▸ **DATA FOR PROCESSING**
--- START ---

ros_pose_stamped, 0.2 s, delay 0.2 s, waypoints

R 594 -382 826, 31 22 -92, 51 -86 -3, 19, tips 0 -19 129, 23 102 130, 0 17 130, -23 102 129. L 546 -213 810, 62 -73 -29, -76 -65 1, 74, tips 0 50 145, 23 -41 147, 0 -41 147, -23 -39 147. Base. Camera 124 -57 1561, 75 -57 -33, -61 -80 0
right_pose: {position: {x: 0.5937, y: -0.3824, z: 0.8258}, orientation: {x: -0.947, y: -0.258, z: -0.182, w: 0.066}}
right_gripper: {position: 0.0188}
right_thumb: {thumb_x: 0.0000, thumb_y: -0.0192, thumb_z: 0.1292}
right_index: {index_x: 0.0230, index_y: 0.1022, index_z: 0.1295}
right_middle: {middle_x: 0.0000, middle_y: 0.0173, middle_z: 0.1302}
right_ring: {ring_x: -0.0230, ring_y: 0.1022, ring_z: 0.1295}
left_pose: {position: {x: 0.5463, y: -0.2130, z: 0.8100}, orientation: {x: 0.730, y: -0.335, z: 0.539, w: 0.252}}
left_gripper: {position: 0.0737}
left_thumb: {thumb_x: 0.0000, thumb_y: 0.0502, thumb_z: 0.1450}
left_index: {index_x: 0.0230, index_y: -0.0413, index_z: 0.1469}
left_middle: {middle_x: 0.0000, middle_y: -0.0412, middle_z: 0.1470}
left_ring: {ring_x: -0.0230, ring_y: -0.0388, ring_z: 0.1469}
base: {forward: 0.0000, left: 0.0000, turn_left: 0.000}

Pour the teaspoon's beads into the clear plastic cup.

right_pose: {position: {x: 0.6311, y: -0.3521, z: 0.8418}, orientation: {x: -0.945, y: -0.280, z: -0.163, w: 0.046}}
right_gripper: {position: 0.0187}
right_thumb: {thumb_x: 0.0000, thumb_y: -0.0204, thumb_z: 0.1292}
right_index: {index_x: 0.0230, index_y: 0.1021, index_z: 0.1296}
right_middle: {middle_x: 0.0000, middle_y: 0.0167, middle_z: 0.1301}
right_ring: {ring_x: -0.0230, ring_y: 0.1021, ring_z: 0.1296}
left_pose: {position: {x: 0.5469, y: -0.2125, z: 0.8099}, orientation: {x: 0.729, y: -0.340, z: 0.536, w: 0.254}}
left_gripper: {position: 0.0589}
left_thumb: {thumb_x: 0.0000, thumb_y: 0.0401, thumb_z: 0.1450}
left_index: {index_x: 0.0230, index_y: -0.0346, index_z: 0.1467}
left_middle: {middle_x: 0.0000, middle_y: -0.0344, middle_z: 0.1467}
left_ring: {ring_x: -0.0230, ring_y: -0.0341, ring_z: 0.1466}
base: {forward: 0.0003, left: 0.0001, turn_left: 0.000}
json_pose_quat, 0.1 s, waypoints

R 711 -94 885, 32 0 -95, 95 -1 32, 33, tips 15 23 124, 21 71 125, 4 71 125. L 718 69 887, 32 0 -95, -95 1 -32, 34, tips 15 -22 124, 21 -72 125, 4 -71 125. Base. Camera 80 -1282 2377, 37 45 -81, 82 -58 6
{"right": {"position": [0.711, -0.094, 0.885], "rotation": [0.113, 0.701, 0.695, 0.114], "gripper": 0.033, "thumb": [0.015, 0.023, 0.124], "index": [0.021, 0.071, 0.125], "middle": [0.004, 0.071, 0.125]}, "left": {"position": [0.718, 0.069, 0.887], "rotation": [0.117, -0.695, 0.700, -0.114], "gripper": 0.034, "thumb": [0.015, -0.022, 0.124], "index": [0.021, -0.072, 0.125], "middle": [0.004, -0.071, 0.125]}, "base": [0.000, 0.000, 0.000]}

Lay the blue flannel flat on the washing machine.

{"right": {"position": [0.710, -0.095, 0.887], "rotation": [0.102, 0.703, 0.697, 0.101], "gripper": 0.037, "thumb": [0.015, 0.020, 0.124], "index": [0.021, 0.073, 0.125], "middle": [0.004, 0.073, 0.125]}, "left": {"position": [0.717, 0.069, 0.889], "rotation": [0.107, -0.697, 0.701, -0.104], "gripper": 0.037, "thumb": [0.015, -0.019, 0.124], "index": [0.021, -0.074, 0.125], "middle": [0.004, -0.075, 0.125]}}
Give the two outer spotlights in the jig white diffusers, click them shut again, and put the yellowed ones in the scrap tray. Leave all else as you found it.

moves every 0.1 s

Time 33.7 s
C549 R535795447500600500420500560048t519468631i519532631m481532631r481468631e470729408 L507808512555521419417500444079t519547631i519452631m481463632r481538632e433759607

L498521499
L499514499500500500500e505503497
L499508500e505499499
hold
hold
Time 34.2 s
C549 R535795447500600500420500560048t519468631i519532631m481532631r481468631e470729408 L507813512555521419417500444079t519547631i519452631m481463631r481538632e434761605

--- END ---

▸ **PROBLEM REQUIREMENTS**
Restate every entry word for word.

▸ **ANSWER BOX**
ros_pose_stamped, 0.2 s, delay 0.2 s, waypoints

R 594 -382 826, 31 22 -92, 51 -86 -3, 19, tips 0 -19 129, 23 102 130, 0 17 130, -23 102 129. L 546 -213 810, 62 -73 -29, -76 -65 1, 74, tips 0 50 145, 23 -41 147, 0 -41 147, -23 -39 147. Base. Camera 124 -57 1561, 75 -57 -33, -61 -80 0
right_pose: {position: {x: 0.5937, y: -0.3824, z: 0.8258}, orientation: {x: -0.947, y: -0.258, z: -0.182, w: 0.066}}
right_gripper: {position: 0.0188}
right_thumb: {thumb_x: 0.0000, thumb_y: -0.0192, thumb_z: 0.1292}
right_index: {index_x: 0.0230, index_y: 0.1022, index_z: 0.1295}
right_middle: {middle_x: 0.0000, middle_y: 0.0173, middle_z: 0.1302}
right_ring: {ring_x: -0.0230, ring_y: 0.1022, ring_z: 0.1295}
left_pose: {position: {x: 0.5463, y: -0.2130, z: 0.8100}, orientation: {x: 0.730, y: -0.335, z: 0.539, w: 0.252}}
left_gripper: {position: 0.0737}
left_thumb: {thumb_x: 0.0000, thumb_y: 0.0502, thumb_z: 0.1450}
left_index: {index_x: 0.0230, index_y: -0.0413, index_z: 0.1469}
left_middle: {middle_x: 0.0000, middle_y: -0.0412, middle_z: 0.1470}
left_ring: {ring_x: -0.0230, ring_y: -0.0388, ring_z: 0.1469}
base: {forward: 0.0000, left: 0.0000, turn_left: 0.000}

Pour the teaspoon's beads into the clear plastic cup.

right_pose: {position: {x: 0.6311, y: -0.3521, z: 0.8418}, orientation: {x: -0.945, y: -0.280, z: -0.163, w: 0.046}}
right_gripper: {position: 0.0187}
right_thumb: {thumb_x: 0.0000, thumb_y: -0.0204, thumb_z: 0.1292}
right_index: {index_x: 0.0230, index_y: 0.1021, index_z: 0.1296}
right_middle: {middle_x: 0.0000, middle_y: 0.0167, middle_z: 0.1301}
right_ring: {ring_x: -0.0230, ring_y: 0.1021, ring_z: 0.1296}
left_pose: {position: {x: 0.5469, y: -0.2125, z: 0.8099}, orientation: {x: 0.729, y: -0.340, z: 0.536, w: 0.254}}
left_gripper: {position: 0.0589}
left_thumb: {thumb_x: 0.0000, thumb_y: 0.0401, thumb_z: 0.1450}
left_index: {index_x: 0.0230, index_y: -0.0346, index_z: 0.1467}
left_middle: {middle_x: 0.0000, middle_y: -0.0344, middle_z: 0.1467}
left_ring: {ring_x: -0.0230, ring_y: -0.0341, ring_z: 0.1466}
base: {forward: 0.0003, left: 0.0001, turn_left: 0.000}
json_pose_quat, 0.1 s, waypoints

R 711 -94 885, 32 0 -95, 95 -1 32, 33, tips 15 23 124, 21 71 125, 4 71 125. L 718 69 887, 32 0 -95, -95 1 -32, 34, tips 15 -22 124, 21 -72 125, 4 -71 125. Base. Camera 80 -1282 2377, 37 45 -81, 82 -58 6
{"right": {"position": [0.711, -0.094, 0.885], "rotation": [0.113, 0.701, 0.695, 0.114], "gripper": 0.033, "thumb": [0.015, 0.023, 0.124], "index": [0.021, 0.071, 0.125], "middle": [0.004, 0.071, 0.125]}, "left": {"position": [0.718, 0.069, 0.887], "rotation": [0.117, -0.695, 0.700, -0.114], "gripper": 0.034, "thumb": [0.015, -0.022, 0.124], "index": [0.021, -0.072, 0.125], "middle": [0.004, -0.071, 0.125]}, "base": [0.000, 0.000, 0.000]}

Lay the blue flannel flat on the washing machine.

{"right": {"position": [0.710, -0.095, 0.887], "rotation": [0.102, 0.703, 0.697, 0.101], "gripper": 0.037, "thumb": [0.015, 0.020, 0.124], "index": [0.021, 0.073, 0.125], "middle": [0.004, 0.073, 0.125]}, "left": {"position": [0.717, 0.069, 0.889], "rotation": [0.107, -0.697, 0.701, -0.104], "gripper": 0.037, "thumb": [0.015, -0.019, 0.124], "index": [0.021, -0.074, 0.125], "middle": [0.004, -0.075, 0.125]}}
Give the two outer spotlights in the jig white diffusers, click them shut again, and put the yellowed ones in the scrap tray. Leave all else as you found it.

moves every 0.1 s

Time 33.7 s
C549 R535795447500600500420500560048t519468631i519532631m481532631r481468631e470729408 L507808512555521419417500444079t519547631i519452631m481463632r481538632e433759607

L498521499
L499514499500500500500e505503497
L499508500e505499499
hold
hold
Time 34.2 s
C549 R535795447500600500420500560048t519468631i519532631m481532631r481468631e470729408 L507813512555521419417500444079t519547631i519452631m481463631r481538632e434761605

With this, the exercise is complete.